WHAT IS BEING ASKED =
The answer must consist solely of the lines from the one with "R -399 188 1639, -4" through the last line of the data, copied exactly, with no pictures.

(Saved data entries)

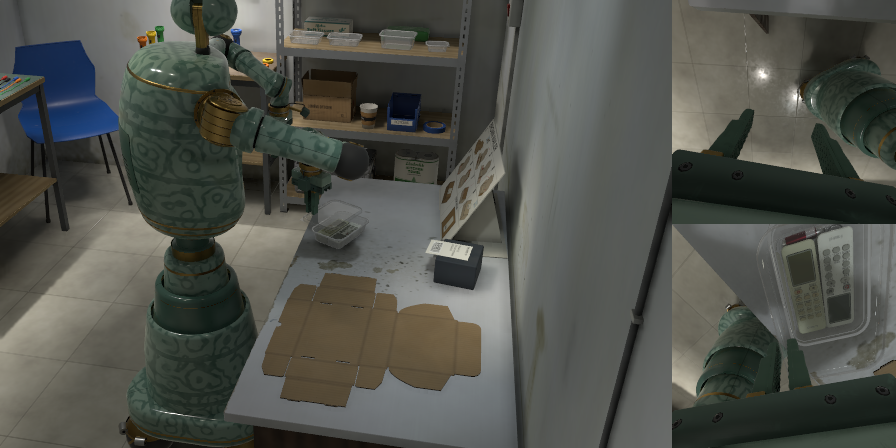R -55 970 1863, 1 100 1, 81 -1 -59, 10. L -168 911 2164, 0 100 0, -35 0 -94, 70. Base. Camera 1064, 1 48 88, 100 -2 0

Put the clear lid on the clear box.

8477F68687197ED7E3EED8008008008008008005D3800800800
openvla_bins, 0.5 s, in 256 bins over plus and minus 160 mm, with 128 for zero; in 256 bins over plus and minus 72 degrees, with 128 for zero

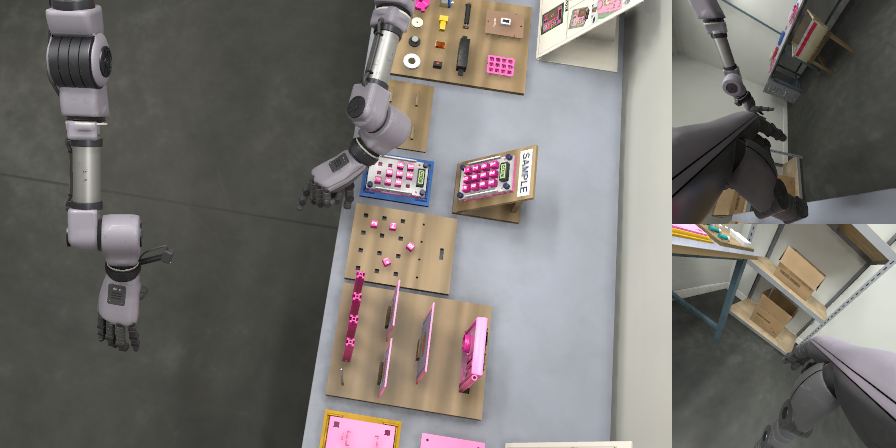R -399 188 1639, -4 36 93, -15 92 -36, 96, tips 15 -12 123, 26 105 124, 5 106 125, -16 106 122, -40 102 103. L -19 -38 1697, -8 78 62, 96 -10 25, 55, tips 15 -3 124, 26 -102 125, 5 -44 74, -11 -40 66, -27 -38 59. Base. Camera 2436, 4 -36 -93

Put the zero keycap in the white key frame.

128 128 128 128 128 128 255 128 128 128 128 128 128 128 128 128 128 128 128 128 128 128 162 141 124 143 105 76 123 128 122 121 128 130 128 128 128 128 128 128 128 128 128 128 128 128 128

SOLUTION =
R -399 188 1639, -4 36 93, -15 92 -36, 96, tips 15 -12 123, 26 105 124, 5 106 125, -16 106 122, -40 102 103. L -19 -38 1697, -8 78 62, 96 -10 25, 55, tips 15 -3 124, 26 -102 125, 5 -44 74, -11 -40 66, -27 -38 59. Base. Camera 2436, 4 -36 -93

Put the zero keycap in the white key frame.

128 128 128 128 128 128 255 128 128 128 128 128 128 128 128 128 128 128 128 128 128 128 162 141 124 143 105 76 123 128 122 121 128 130 128 128 128 128 128 128 128 128 128 128 128 128 128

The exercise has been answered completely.